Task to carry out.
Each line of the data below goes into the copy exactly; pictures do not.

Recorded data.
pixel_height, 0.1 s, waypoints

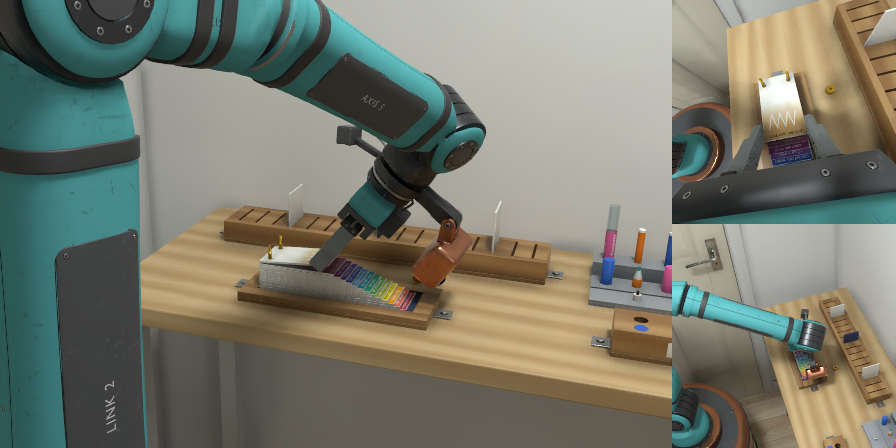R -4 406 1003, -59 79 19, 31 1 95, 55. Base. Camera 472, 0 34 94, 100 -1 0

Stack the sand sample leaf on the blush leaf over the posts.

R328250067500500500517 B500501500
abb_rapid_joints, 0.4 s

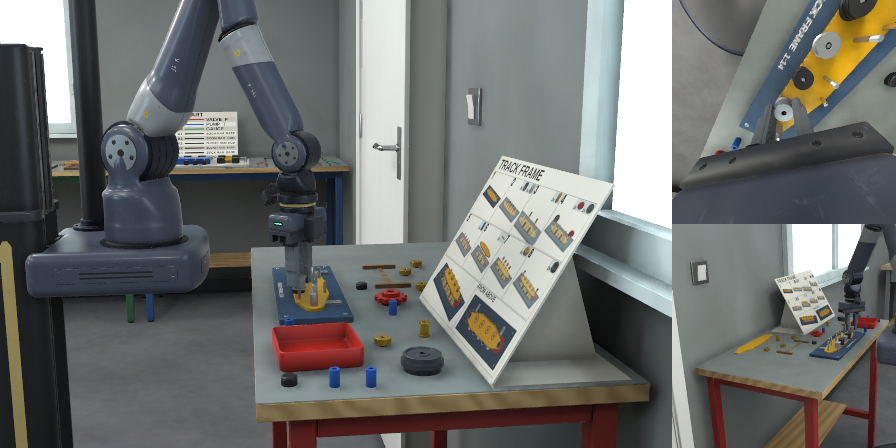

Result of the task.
pixel_height, 0.1 s, waypoints

R -4 406 1003, -59 79 19, 31 1 95, 55. Base. Camera 472, 0 34 94, 100 -1 0

Stack the sand sample leaf on the blush leaf over the posts.

R328250067500500500517 B500501500
abb_rapid_joints, 0.4 s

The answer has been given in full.